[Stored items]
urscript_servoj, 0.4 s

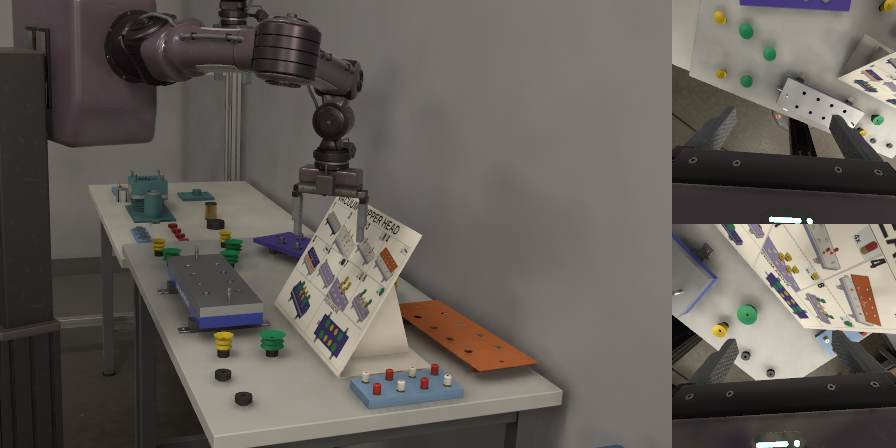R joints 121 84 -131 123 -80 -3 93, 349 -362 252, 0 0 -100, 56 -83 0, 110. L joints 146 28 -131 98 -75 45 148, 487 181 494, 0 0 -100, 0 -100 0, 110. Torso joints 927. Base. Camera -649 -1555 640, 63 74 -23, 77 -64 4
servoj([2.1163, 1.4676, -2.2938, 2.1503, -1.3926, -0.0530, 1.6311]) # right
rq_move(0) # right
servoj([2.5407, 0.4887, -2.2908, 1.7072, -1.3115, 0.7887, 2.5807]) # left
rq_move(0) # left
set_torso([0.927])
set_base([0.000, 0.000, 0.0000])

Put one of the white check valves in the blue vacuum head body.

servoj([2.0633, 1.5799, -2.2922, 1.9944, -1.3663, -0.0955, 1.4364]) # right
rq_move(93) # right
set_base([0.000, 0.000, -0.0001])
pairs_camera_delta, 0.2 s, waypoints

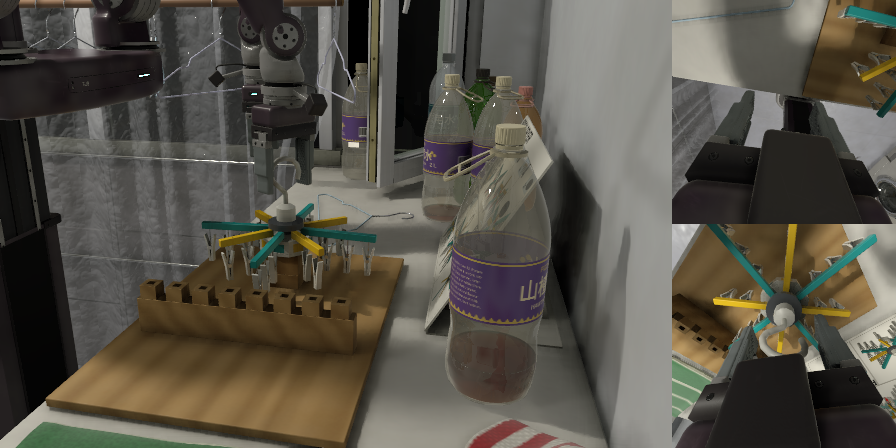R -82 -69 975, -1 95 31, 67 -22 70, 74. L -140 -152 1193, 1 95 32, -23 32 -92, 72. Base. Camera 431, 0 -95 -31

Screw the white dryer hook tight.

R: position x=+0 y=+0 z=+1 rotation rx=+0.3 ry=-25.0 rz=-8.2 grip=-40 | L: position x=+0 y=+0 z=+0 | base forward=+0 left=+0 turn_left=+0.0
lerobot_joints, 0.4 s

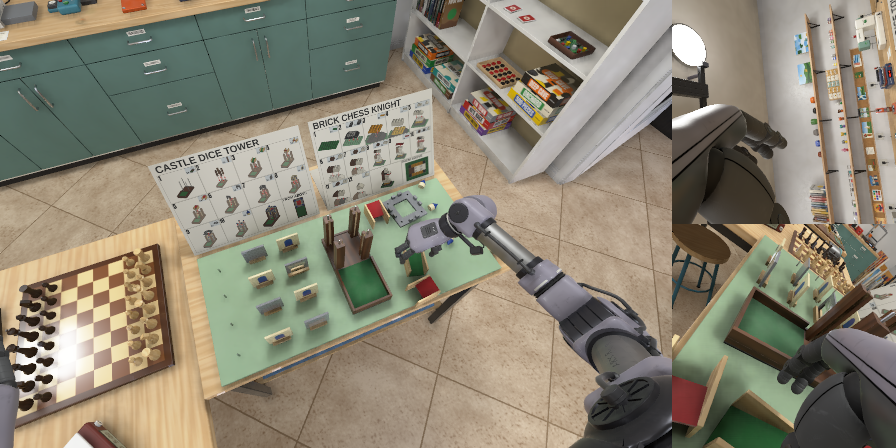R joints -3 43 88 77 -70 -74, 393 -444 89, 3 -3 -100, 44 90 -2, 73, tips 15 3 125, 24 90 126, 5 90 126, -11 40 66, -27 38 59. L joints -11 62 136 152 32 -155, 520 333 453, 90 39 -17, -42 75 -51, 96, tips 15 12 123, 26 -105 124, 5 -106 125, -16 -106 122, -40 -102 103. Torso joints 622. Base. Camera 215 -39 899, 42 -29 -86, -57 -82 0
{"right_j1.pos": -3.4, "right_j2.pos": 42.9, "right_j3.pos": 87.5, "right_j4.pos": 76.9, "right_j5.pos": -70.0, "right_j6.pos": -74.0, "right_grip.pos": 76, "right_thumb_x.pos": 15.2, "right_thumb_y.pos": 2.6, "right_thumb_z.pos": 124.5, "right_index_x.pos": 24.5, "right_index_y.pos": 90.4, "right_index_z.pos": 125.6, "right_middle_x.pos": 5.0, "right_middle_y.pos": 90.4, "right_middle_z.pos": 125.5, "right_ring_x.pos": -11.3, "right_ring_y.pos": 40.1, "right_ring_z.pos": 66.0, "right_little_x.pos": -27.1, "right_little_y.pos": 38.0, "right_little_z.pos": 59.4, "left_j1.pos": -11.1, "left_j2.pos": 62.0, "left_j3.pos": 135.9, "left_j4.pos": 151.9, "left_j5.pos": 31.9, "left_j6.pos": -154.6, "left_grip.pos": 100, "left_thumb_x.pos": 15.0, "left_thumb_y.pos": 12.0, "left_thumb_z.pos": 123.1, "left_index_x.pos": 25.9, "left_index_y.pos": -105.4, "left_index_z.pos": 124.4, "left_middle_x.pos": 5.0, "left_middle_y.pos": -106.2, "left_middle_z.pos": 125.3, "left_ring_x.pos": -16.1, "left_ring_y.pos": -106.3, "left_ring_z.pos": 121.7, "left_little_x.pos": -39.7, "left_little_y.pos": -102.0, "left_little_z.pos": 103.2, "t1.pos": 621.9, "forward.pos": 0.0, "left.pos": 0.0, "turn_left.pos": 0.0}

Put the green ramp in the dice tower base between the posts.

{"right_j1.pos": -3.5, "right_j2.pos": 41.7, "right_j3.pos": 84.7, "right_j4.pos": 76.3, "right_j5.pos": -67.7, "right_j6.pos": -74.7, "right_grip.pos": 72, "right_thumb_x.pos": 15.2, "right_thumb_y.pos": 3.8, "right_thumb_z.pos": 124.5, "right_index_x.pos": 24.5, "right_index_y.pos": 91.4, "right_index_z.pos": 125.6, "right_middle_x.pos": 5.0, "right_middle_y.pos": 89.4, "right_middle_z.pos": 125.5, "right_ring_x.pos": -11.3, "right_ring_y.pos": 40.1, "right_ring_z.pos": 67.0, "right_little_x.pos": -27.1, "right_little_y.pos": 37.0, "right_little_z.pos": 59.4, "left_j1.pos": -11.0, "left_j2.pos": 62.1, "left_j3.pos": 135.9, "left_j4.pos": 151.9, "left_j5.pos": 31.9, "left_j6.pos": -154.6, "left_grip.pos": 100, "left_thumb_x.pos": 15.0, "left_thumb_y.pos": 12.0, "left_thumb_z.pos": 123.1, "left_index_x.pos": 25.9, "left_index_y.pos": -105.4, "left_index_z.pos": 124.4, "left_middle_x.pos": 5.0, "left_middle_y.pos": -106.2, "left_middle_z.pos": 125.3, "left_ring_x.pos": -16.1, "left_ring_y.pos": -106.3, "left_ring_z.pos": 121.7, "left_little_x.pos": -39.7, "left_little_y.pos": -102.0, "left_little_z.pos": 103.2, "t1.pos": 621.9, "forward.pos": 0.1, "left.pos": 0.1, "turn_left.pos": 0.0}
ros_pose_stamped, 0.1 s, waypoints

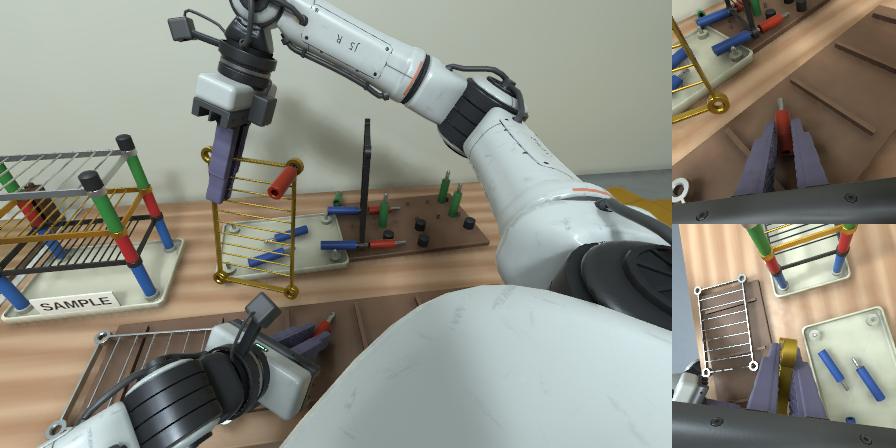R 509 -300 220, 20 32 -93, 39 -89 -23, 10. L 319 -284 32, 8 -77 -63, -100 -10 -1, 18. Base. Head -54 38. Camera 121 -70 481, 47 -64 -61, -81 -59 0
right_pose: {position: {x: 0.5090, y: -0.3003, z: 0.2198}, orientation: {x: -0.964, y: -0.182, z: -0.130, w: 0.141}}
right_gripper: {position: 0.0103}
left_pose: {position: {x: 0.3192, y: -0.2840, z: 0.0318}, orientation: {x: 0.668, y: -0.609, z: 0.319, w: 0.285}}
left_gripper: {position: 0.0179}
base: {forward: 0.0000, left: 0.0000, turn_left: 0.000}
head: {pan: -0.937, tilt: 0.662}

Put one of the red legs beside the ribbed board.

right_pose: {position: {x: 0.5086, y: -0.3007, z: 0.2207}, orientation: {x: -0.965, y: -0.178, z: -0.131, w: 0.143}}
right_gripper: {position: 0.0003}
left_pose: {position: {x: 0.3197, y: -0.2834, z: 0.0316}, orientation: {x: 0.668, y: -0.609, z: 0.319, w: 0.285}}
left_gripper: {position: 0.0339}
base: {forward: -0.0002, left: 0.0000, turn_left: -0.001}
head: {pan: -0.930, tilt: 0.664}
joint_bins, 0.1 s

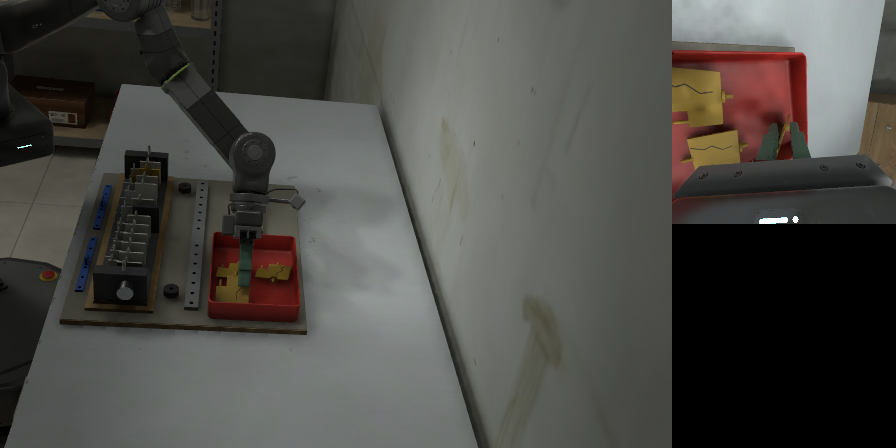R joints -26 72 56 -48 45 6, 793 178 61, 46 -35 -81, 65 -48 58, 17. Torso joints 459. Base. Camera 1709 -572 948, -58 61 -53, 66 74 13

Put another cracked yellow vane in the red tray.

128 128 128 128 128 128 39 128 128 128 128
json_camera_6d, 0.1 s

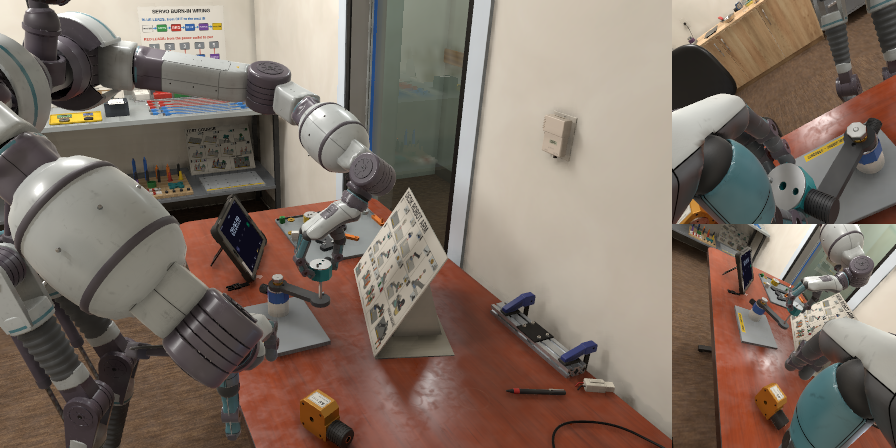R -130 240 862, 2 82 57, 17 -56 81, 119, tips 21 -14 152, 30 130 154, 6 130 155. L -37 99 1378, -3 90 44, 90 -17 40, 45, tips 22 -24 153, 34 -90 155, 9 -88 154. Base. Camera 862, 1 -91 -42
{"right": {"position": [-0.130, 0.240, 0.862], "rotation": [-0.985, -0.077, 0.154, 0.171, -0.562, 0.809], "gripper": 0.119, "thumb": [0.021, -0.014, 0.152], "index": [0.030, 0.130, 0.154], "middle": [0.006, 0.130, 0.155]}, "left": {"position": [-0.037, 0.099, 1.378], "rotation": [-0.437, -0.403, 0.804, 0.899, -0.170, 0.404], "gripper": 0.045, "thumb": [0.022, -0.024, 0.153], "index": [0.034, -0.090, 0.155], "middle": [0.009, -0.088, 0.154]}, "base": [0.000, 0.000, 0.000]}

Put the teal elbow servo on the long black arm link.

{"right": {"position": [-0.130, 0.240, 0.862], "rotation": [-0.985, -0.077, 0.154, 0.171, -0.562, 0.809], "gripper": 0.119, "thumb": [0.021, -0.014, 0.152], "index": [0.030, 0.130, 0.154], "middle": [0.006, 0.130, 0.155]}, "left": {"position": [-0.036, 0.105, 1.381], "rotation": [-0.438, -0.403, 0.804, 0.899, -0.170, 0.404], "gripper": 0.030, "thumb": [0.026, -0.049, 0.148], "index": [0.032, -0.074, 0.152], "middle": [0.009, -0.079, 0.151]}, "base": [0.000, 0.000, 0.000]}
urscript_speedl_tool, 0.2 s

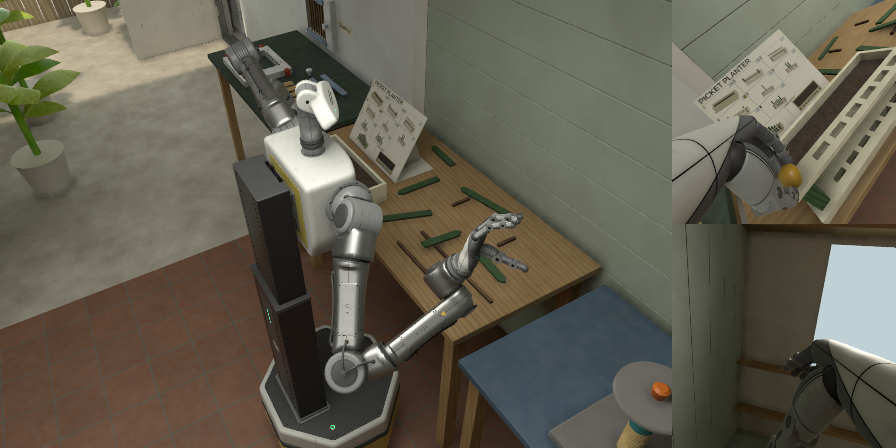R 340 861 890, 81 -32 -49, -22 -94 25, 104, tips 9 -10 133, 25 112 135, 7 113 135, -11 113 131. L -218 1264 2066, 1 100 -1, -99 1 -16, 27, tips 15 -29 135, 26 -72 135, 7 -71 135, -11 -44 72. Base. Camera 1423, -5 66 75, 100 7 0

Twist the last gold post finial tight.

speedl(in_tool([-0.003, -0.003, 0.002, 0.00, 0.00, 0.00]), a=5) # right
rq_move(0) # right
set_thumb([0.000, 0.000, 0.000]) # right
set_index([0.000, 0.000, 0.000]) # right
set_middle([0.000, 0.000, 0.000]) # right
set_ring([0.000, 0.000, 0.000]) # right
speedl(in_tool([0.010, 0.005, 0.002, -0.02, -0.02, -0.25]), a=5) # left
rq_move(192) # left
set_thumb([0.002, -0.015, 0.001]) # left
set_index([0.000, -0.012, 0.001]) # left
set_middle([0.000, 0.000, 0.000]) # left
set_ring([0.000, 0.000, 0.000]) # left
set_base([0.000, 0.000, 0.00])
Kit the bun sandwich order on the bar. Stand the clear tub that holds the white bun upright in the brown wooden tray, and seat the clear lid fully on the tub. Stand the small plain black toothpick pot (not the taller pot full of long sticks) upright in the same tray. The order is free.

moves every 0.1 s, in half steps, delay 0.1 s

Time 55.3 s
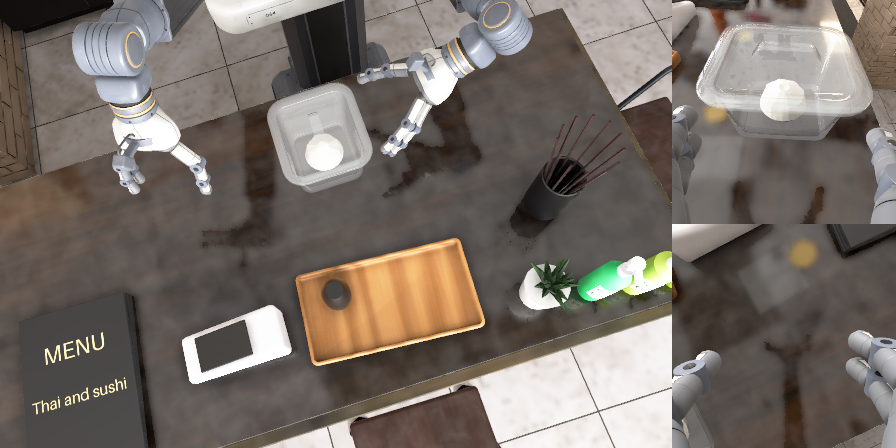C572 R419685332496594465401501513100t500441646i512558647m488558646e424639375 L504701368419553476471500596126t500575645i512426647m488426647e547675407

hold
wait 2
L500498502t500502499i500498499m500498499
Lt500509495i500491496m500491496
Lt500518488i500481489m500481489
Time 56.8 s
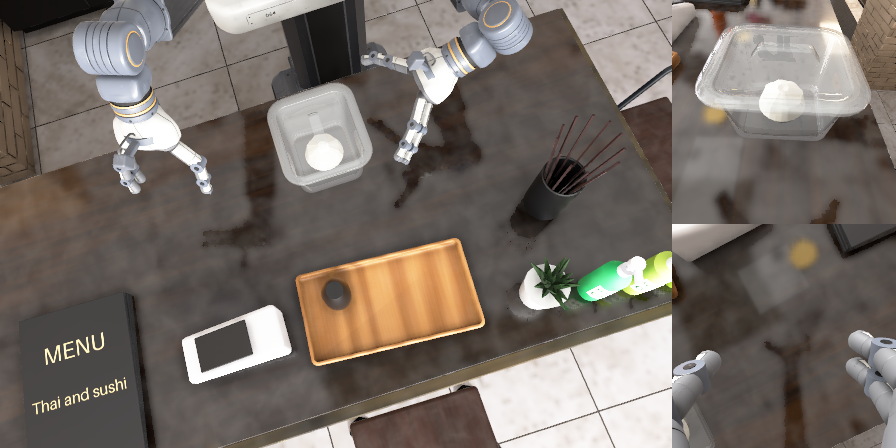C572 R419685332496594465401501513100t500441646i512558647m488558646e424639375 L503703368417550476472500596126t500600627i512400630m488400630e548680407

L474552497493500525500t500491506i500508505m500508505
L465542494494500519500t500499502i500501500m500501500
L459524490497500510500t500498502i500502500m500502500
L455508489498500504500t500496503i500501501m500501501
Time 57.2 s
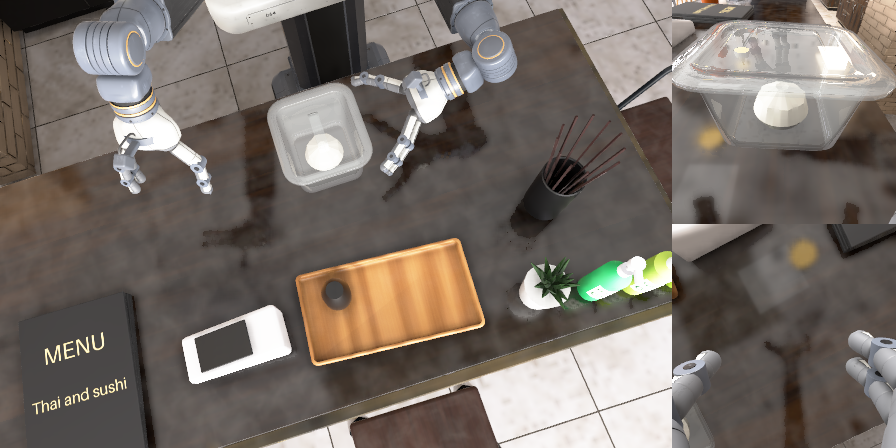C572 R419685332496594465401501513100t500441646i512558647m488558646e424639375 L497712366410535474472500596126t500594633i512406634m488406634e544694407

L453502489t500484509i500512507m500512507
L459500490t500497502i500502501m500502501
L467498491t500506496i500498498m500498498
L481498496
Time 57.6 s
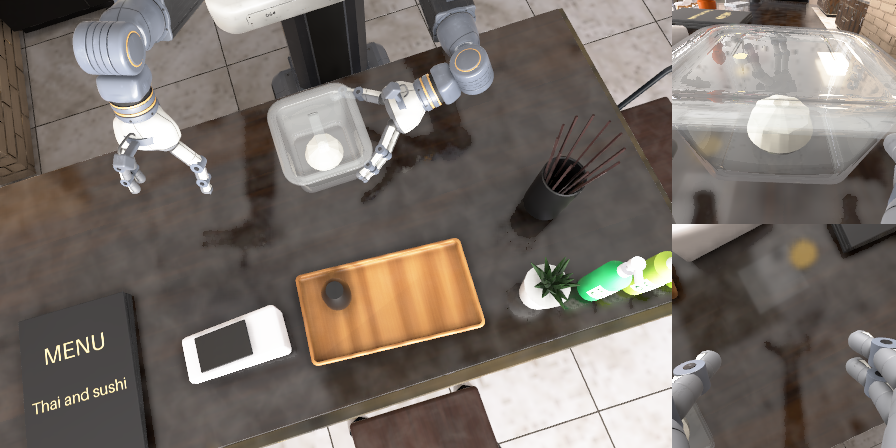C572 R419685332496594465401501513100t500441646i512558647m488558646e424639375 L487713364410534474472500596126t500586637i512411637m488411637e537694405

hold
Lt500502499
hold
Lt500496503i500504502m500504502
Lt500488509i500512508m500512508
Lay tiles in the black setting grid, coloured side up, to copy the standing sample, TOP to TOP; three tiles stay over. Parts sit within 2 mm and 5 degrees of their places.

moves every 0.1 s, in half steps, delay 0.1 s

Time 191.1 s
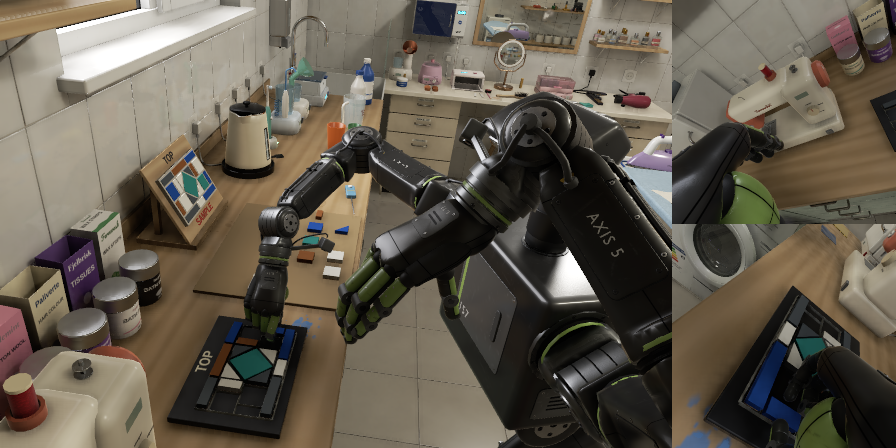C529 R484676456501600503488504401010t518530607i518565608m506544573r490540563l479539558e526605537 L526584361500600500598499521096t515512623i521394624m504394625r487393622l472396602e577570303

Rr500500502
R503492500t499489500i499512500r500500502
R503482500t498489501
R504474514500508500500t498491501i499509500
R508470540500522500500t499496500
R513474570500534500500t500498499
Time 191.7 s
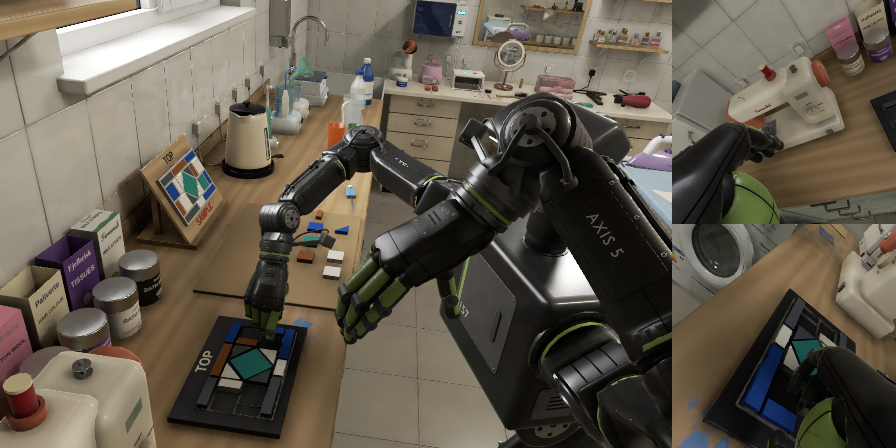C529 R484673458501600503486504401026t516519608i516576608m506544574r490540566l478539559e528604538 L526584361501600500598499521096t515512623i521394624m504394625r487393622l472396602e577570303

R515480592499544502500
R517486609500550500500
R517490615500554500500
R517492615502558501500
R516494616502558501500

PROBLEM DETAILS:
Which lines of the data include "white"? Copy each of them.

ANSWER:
Put one of the white check valves in the blue vacuum head body.
Screw the white dryer hook tight.
Kit the bun sandwich order on the bar. Stand the clear tub that holds the white bun upright in the brown wooden tray, and seat the clear lid fully on the tub. Stand the small plain black toothpick pot (not the taller pot full of long sticks) upright in the same tray. The order is free.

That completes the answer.